Path 3: Model Developer

Hardware: N150 (development), scale up for testing
Start with: Lessons 1-5 (foundation)
Then: Lesson 13 (Bounty Program contribution workflow)
Model: Bring your own architecture
Environment: Standard tt-metal + git workflow

Path 4: Compiler Explorer

Hardware: N150 (single-chip)
Start with: Lessons 1-5 (baseline understanding)
Then: Lesson 12 (TT-XLA, production-ready)
Optional: Lesson 11 (TT-Forge, experimental)
Environment: Isolated (separate Python 3.11 venvs)
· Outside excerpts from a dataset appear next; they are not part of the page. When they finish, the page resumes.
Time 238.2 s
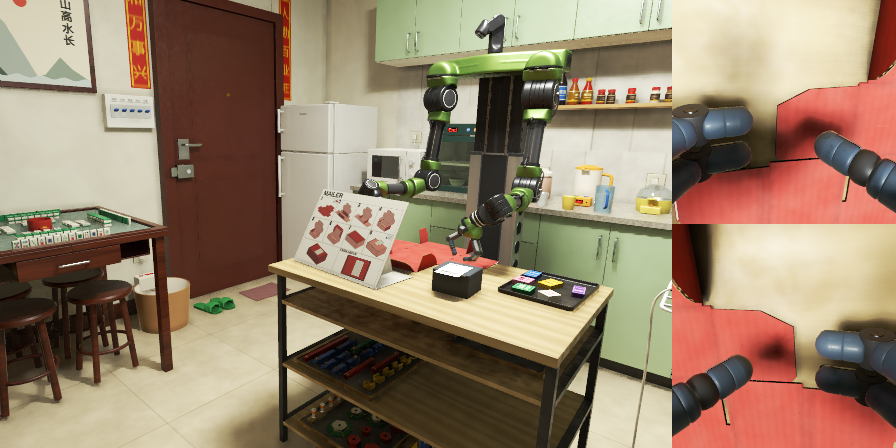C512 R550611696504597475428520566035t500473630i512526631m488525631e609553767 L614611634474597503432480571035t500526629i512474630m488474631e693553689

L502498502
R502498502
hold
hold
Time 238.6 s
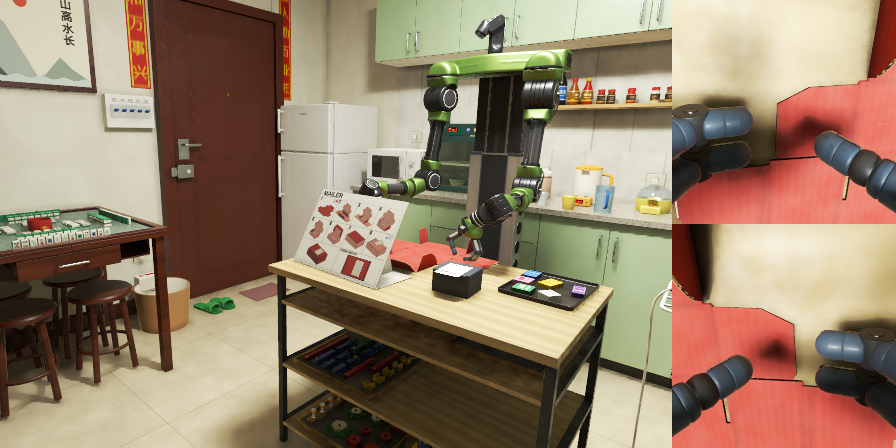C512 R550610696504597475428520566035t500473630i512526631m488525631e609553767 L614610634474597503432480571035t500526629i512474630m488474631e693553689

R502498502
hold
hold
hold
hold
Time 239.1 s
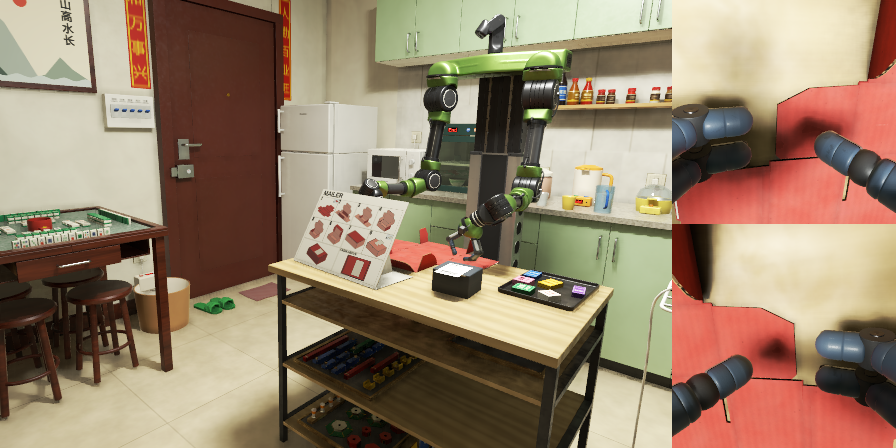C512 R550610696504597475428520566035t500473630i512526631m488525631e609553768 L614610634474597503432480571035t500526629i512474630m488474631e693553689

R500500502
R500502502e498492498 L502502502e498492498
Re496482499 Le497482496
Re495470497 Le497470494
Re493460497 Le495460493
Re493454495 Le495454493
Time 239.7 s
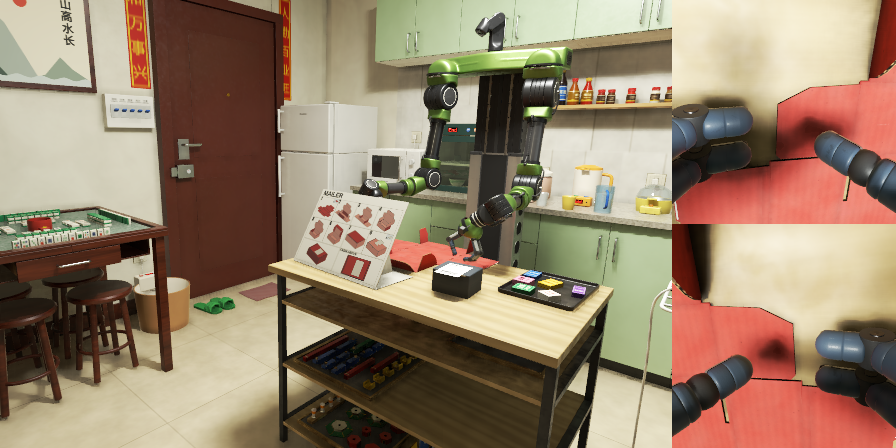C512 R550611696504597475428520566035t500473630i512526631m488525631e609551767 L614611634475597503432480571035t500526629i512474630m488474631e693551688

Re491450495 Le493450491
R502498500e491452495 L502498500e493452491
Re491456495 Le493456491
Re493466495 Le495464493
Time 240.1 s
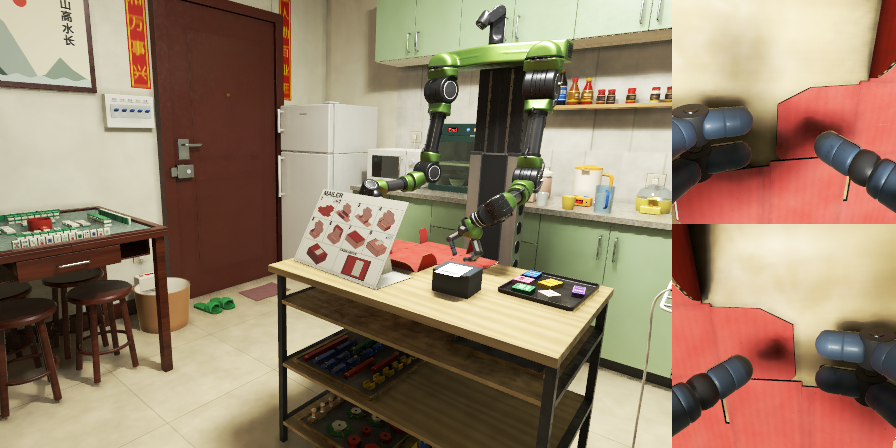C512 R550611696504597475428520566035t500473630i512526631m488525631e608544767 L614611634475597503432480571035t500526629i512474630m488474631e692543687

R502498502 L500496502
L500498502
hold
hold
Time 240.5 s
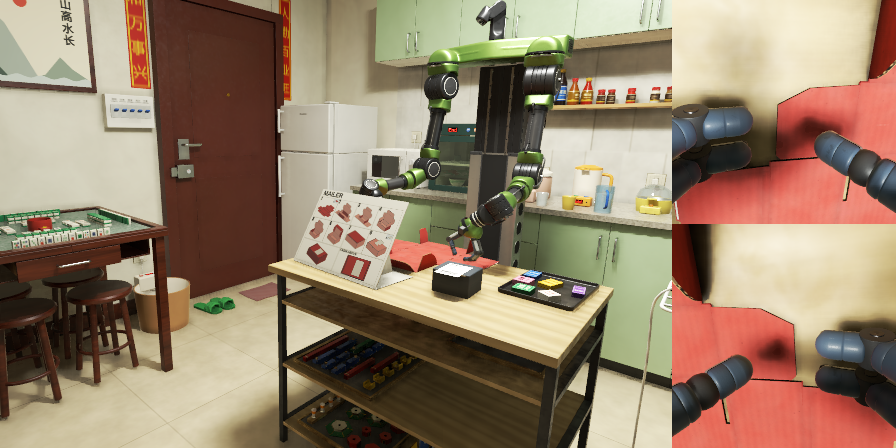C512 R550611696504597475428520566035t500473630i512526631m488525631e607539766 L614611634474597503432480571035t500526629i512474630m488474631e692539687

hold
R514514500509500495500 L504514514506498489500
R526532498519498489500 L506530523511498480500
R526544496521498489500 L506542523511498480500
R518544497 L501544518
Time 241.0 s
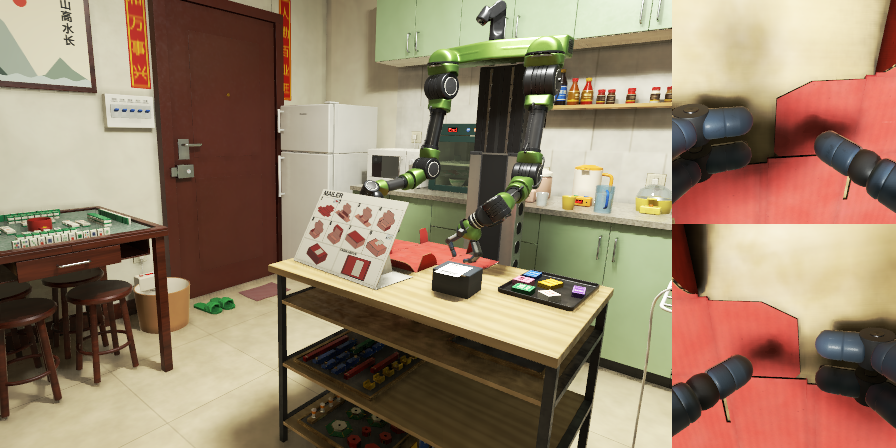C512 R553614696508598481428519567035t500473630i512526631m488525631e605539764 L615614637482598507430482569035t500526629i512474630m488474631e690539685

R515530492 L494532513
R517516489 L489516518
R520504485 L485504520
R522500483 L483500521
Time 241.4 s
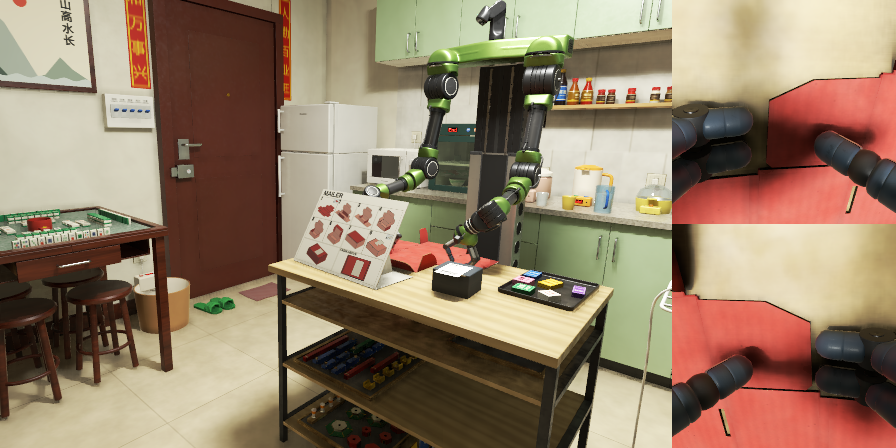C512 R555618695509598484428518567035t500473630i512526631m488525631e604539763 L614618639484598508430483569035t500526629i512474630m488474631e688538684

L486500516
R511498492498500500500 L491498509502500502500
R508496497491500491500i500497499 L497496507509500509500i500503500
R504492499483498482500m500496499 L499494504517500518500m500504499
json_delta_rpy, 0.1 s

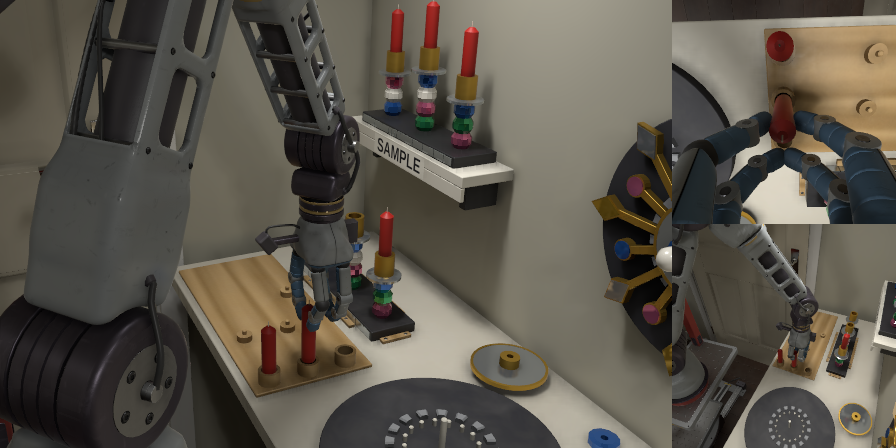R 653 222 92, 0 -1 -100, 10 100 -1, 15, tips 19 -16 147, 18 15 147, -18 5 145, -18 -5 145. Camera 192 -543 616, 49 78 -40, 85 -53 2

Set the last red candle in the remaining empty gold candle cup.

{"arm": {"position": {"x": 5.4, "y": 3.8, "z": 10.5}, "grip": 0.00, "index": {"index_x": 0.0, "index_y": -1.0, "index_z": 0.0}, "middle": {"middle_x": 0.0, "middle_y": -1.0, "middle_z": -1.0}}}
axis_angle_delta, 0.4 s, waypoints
🔍 Validation Status by Lesson

Lesson	Hardware Tested	Status	Notes
1-5	N150	✅ Validated	Zero issues after install_dependencies.sh
6	N150	✅ Validated	tt-inference-server Docker
7	N150	⚠️ Docker recommended	Native install has version challenges
8	N150	✅ Validated	VSCode chat integration
9	N150	✅ Validated	Stable Diffusion 3.5, ~2.5 min generation
10	N150	✅ Validated	Coding assistant
11	N150	⚠️ Experimental	TT-Forge 45-60 min build, limited model support
12	N150	✅ Validated	TT-XLA wheel install, GPT-2 XL working
13-14	N150	📋 Documentation	Bounty program, RISC-V programming
15	N150	✅ Validated	TT-Metalium cookbook projects

📚 Additional Resources

Official Documentation:

tt-metal: https://github.com/tenstorrent/tt-metal
tt-inference-server: https://github.com/tenstorrent/tt-inference-server
TT-XLA: https://github.com/tenstorrent/tt-xla
TT-Forge: https://github.com/tenstorrent/tt-forge-fe

Community:

Discord: https://discord.gg/tenstorrent
Model contributions: Lesson 13 (Bounty Program)

Troubleshooting:

FAQ page (in this extension)
Step Zero guide (comprehensive tech stack explanation)
Lesson-specific debugging sections

Remember: When in doubt, start with the recommended path for your hardware. The most reliable configurations are thoroughly documented in Lessons 1-5, which work on all hardware.